Monday, June 30, 2014

Somerville Writer Mitch Evich: A Geography of Peril: Essays About Growing Up in the Northwest.




 
Somerville Writer Mitch Evich: A Geography of Peril: Essays About Growing Up in the Northwest.

By Doug Holder

Somerville writer Mitch Evich has lived in our burg for many years, but he is originally from the Pacific Northwest. I  had the pleasure of interviewing him years ago about his novel The Clandestine Novelist.  Now Evich has landed with a new collection of essays. A good portion of his collection deals with salmon fishing, and its trials and tribulations. I must admit that my extent of knowledge of the heroic salmon is limited to the Nova on my morning bagel. But after reading Evich’s  A Geography of Peril… I have a better idea of what the agonies and joys are of the life of a fisherman. Evich grew up in Washington State in the 60s and 70s, worked on his dad’s boat the Independence and was privy to frustration of the oh what a tangled web we weave of fishing nets, the endless repairs of the ship, the diminishment of the fishing industry due to the successful claims of native Americans for 50% of the overall catch from salmon runs, and the endless uncertainties of making a living from this seasonal and mercurial business. Here is an evocative passage in which Evich describes his memory of the boat, his dad, the unraveling of the nets, and the fish when he was a mere lad of eight:

“When I awoke…it was to the grind of machinery, the clanging of brass rings, and the squeak of corks as the seine spooled around the enormous steel drum, seawater pattering against the drum’s drainage well. My dad served as a spotter as I climbed the ladder at the back of the cabin, and then he positioned me, with my legs dangling beneath a very low railing, so I could safely watch the machines and the men at work. The oval-shaped ring of corks, longer than a football field, slowly shrunk.
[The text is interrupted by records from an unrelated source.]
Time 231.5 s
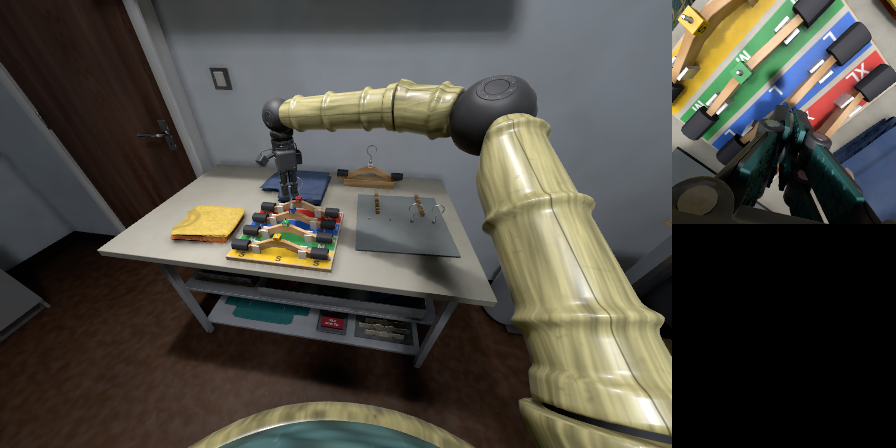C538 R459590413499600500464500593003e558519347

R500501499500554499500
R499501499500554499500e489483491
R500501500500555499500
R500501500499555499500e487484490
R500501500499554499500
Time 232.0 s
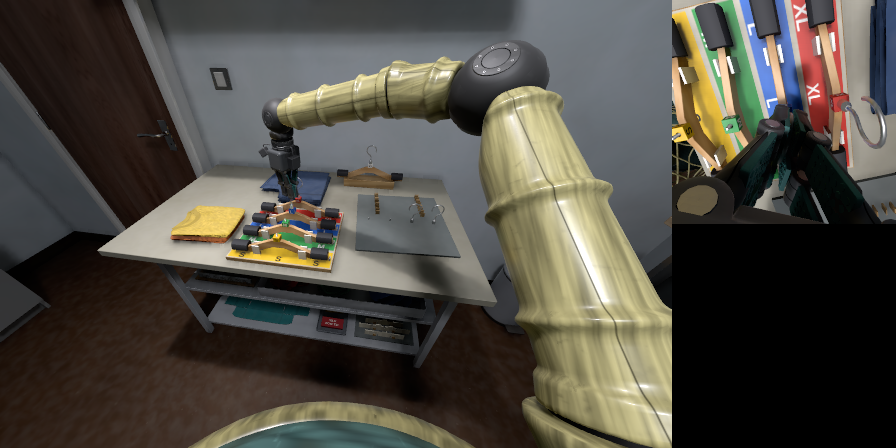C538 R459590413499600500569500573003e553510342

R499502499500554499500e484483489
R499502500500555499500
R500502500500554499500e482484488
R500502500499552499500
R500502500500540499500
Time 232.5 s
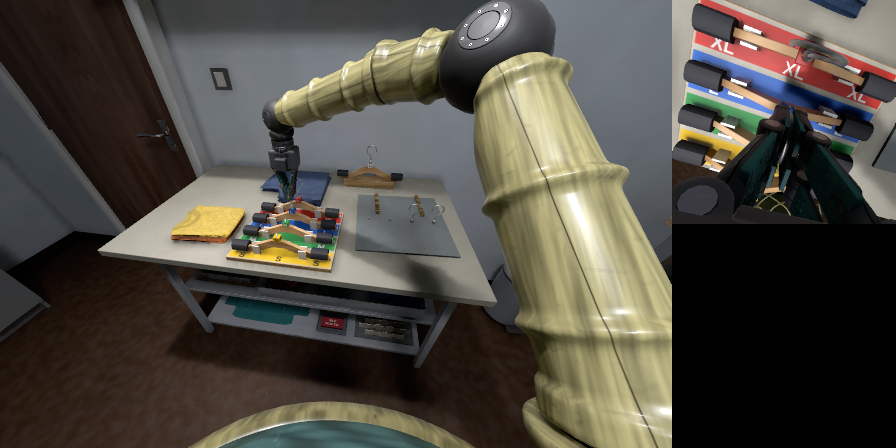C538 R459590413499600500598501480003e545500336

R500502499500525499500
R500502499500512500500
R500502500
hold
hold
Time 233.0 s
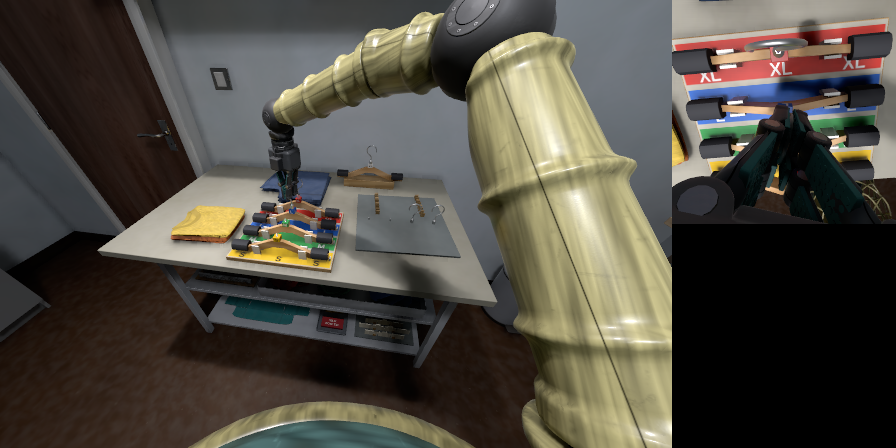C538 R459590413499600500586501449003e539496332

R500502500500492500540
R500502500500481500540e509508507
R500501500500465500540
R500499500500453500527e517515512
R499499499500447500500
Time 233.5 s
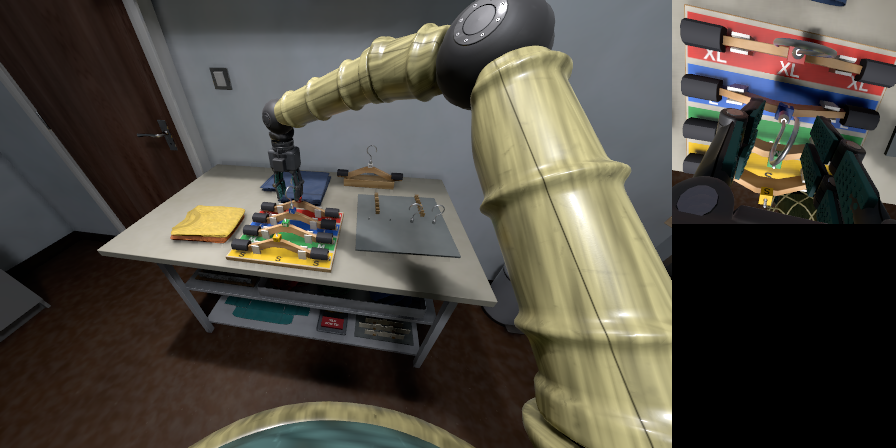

After a while a row of the brass rings emerged above the surface of the water, and two men struggled to thread the cluster of rings with a large steel contraption shaped like, and called, the ‘hairpin.’  Once the rings were out of the water, whatever salmon were in the net were trapped. Some minutes later, twenty or thirty of them landed, flapping and gasping on the fish hold covers.”

Evich goes into his family history, his high school football career, his forays into journalism after college—and all of this is informed by the siren call of his boyhood home.

****  A Geography of Peril is published by Village Books in Bellingham, WA.